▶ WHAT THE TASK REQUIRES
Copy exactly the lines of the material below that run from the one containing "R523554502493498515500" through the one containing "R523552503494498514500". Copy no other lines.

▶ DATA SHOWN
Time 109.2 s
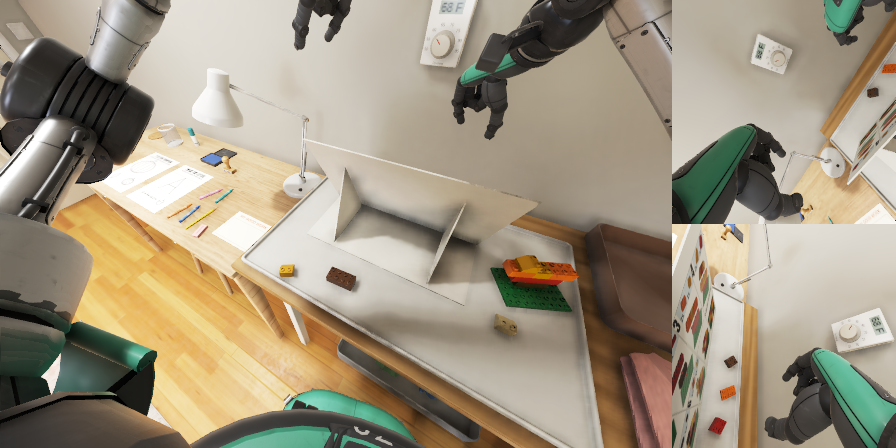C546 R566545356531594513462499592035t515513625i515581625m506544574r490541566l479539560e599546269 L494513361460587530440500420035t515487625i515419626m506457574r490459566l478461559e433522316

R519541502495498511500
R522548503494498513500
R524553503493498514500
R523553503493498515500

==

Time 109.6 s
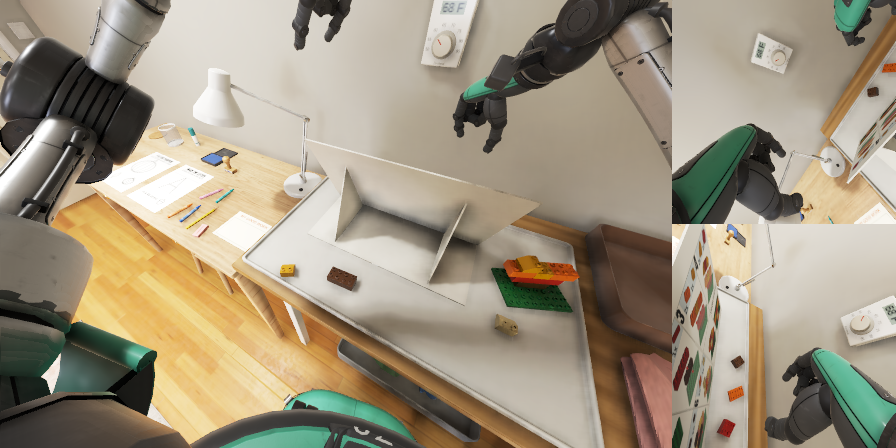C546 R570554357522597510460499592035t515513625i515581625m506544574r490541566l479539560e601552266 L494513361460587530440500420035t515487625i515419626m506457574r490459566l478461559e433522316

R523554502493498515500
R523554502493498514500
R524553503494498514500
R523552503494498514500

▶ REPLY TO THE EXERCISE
R523554502493498515500
R523554502493498514500
R524553503494498514500
R523552503494498514500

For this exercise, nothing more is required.